Last month, FDA Commissioner Scott Gottlieb unveiled the FDA’s new Software Pre-Cert Pilot Program designed to streamline the regulatory process for digital health software. Industry executives, already elated by the FDA’s June announcement that it was finalizing a Digital Health Innovation Plan, were impressed by the speed at which the agency has moved forward with a precertification program that senior officials had been hinting at for some time.
But the new regulatory approach “raises as many questions as it answers,” three law professors at Southern Methodist University, Indiana University and Harvard wrote in a Health Affairs Blog post. Some of those questions include:
- Will a third-party approach to certification be effective? (The authors pointed to shortcomings within the EHR certification program as an example).
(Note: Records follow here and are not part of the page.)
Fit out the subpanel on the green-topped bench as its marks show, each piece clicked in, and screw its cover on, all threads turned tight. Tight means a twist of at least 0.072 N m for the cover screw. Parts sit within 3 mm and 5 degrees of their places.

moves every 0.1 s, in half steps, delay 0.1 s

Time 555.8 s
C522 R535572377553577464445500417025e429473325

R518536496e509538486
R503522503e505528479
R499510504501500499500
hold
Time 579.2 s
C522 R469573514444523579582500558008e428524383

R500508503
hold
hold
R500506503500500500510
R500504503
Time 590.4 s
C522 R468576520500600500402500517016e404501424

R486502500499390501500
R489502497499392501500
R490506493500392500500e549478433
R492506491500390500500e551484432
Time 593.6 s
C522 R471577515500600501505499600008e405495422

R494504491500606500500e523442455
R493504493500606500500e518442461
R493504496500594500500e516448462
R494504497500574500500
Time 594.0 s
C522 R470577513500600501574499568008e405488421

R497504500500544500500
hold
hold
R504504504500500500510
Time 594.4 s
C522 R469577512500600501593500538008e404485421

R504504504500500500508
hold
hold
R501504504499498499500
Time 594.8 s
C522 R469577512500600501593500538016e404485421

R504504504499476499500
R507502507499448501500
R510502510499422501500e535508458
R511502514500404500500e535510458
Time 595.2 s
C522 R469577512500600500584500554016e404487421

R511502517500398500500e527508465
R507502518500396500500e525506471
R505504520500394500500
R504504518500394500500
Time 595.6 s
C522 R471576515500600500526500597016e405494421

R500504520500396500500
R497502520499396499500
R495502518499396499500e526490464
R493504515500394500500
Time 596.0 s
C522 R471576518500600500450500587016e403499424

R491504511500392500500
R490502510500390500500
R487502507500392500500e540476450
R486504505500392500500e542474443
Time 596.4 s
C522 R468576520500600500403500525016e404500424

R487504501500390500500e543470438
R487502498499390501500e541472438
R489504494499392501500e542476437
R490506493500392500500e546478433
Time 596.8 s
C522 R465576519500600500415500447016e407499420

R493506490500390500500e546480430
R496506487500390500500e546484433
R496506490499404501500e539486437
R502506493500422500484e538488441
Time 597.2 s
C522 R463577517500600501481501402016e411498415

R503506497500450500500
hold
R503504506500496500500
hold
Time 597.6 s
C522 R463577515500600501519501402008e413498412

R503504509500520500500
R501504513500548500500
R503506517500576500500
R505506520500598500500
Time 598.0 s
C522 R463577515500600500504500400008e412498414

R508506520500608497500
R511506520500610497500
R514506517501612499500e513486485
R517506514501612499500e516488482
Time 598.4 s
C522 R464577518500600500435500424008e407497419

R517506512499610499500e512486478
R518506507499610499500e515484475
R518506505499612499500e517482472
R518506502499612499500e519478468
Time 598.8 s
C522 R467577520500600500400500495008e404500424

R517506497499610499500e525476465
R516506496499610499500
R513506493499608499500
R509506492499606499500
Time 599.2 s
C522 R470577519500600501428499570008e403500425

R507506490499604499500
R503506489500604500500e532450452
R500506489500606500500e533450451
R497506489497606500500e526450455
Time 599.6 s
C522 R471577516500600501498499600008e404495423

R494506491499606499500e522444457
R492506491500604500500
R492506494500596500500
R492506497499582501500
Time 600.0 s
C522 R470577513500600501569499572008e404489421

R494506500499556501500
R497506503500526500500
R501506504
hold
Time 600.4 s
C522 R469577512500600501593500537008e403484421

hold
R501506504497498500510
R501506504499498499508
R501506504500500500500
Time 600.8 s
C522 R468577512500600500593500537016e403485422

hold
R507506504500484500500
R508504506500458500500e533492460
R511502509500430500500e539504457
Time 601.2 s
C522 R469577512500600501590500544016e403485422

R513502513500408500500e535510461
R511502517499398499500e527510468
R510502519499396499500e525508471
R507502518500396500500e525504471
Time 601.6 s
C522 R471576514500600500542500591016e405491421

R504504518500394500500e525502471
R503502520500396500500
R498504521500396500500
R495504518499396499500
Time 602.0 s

- Will the new plan generate enough evidence to garner trust among users, and will the FDA incorporate traditional oversight functions when necessary?
- How will the FDA execute the plan without the legislative support of the 21st Century Cures Act, which doesn’t specifically call for the precertification program? (The authors note the plan “will likely be implemented through nonbinding guidance.”)
Ultimately, the authors see some potential weaknesses in the agency’s shift that could have “important ramifications” for each member of the healthcare ecosystem.
“Under a new administration, the FDA is experimenting with a new way to balance innovation and risk with emerging medical technologies,” they wrote. “The big question is whether the experiment will generate evidence that potential users can rely on.”